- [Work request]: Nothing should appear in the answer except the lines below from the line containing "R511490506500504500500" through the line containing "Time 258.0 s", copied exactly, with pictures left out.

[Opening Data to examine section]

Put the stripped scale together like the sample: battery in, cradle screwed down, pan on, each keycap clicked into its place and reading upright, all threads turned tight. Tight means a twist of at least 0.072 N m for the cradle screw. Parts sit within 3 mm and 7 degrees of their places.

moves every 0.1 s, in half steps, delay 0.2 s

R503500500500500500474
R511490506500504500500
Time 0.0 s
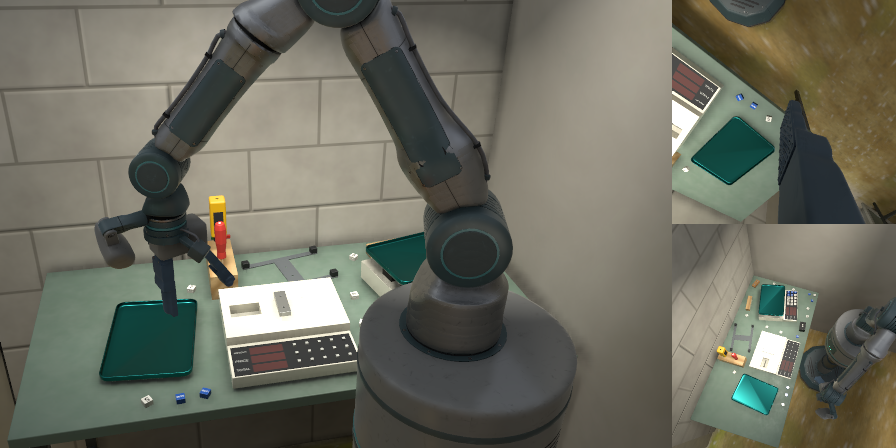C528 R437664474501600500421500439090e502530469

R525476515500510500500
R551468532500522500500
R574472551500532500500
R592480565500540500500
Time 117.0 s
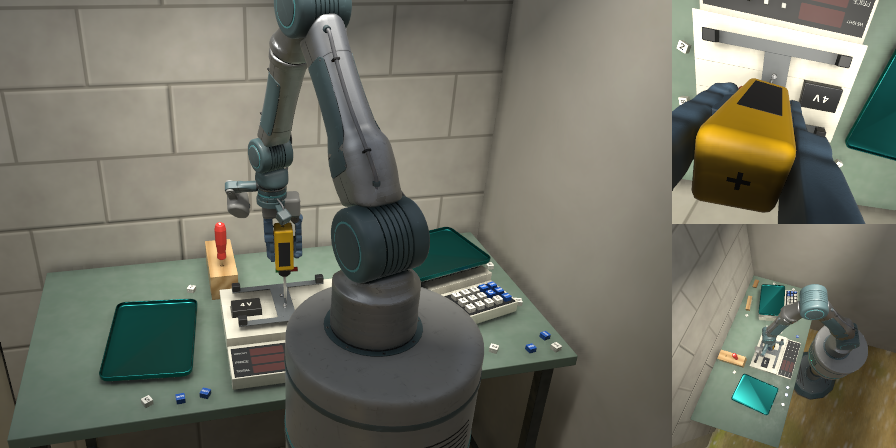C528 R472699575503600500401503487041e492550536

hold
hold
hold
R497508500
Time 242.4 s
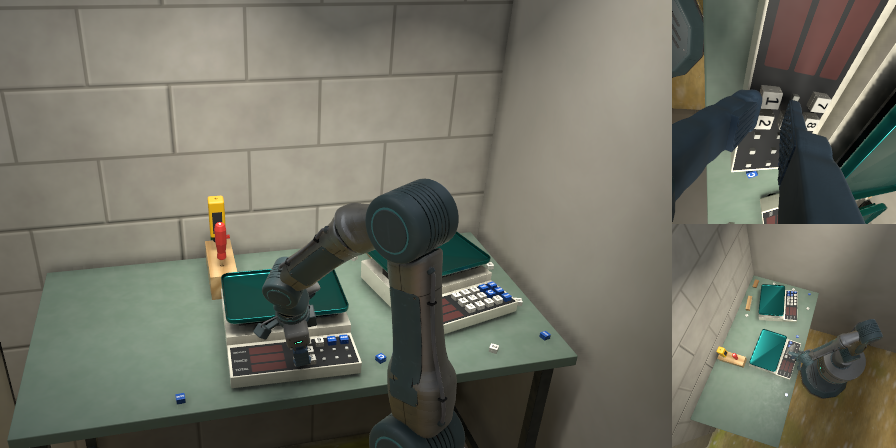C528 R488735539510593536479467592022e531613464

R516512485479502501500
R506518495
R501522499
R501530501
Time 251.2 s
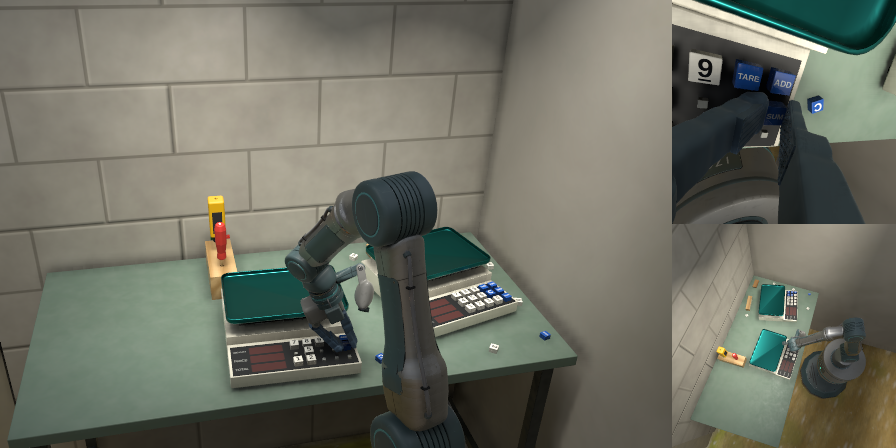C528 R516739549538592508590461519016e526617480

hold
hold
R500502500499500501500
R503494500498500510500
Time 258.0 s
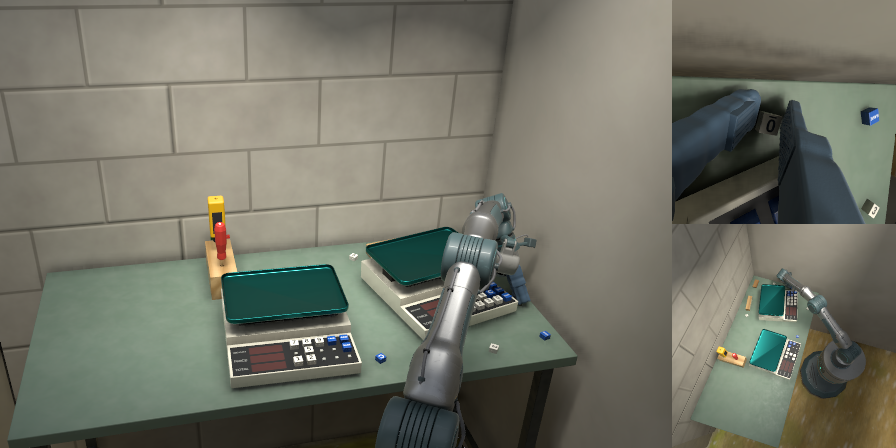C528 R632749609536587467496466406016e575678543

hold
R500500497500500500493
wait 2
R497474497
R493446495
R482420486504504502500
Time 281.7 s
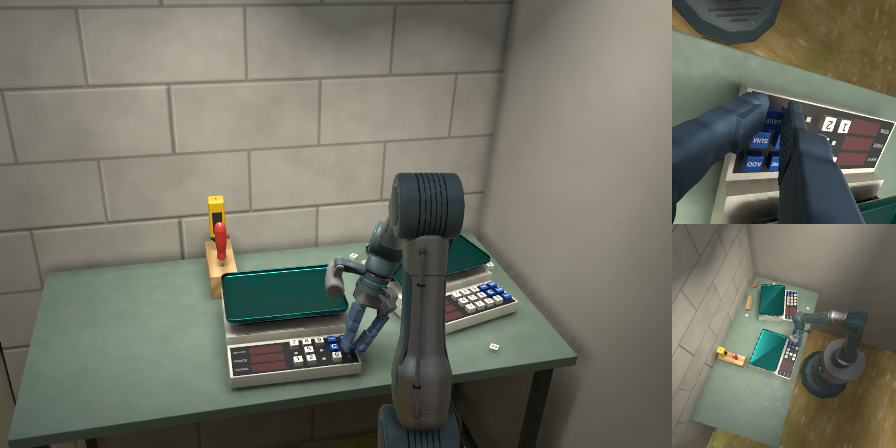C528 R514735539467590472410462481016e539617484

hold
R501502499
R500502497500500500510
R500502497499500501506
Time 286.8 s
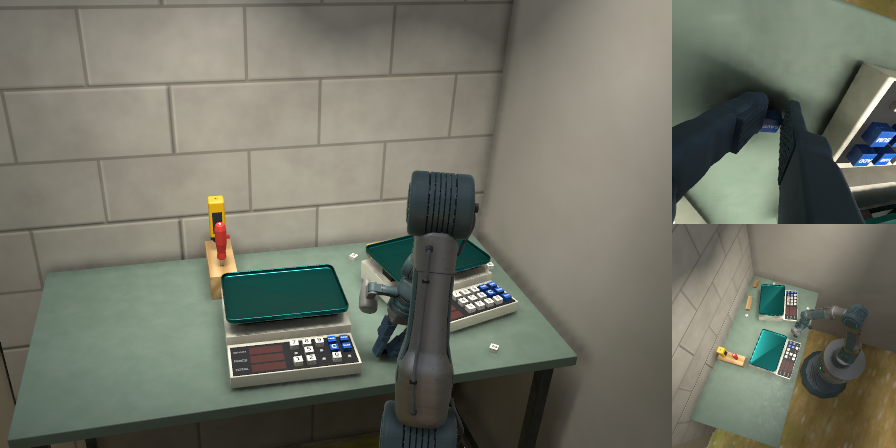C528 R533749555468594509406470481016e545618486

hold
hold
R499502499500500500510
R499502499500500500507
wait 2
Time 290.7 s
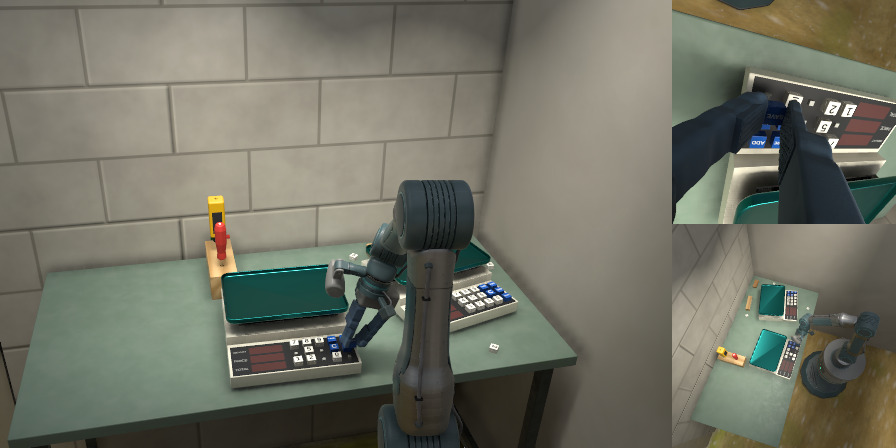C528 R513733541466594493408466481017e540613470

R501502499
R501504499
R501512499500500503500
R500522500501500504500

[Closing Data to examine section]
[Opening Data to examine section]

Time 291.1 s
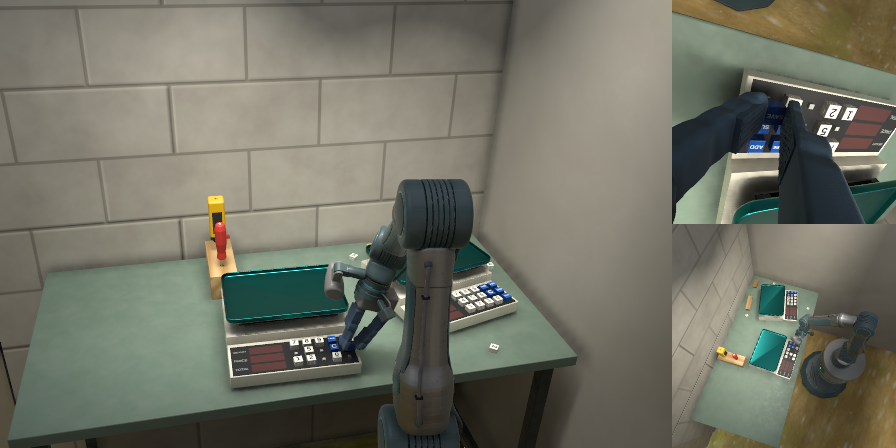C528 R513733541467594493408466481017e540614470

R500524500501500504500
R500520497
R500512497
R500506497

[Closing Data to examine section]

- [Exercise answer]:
R511490506500504500500
Time 0.0 s
C528 R437664474501600500421500439090e502530469

R525476515500510500500
R551468532500522500500
R574472551500532500500
R592480565500540500500
Time 117.0 s
C528 R472699575503600500401503487041e492550536

hold
hold
hold
R497508500
Time 242.4 s
C528 R488735539510593536479467592022e531613464

R516512485479502501500
R506518495
R501522499
R501530501
Time 251.2 s
C528 R516739549538592508590461519016e526617480

hold
hold
R500502500499500501500
R503494500498500510500
Time 258.0 s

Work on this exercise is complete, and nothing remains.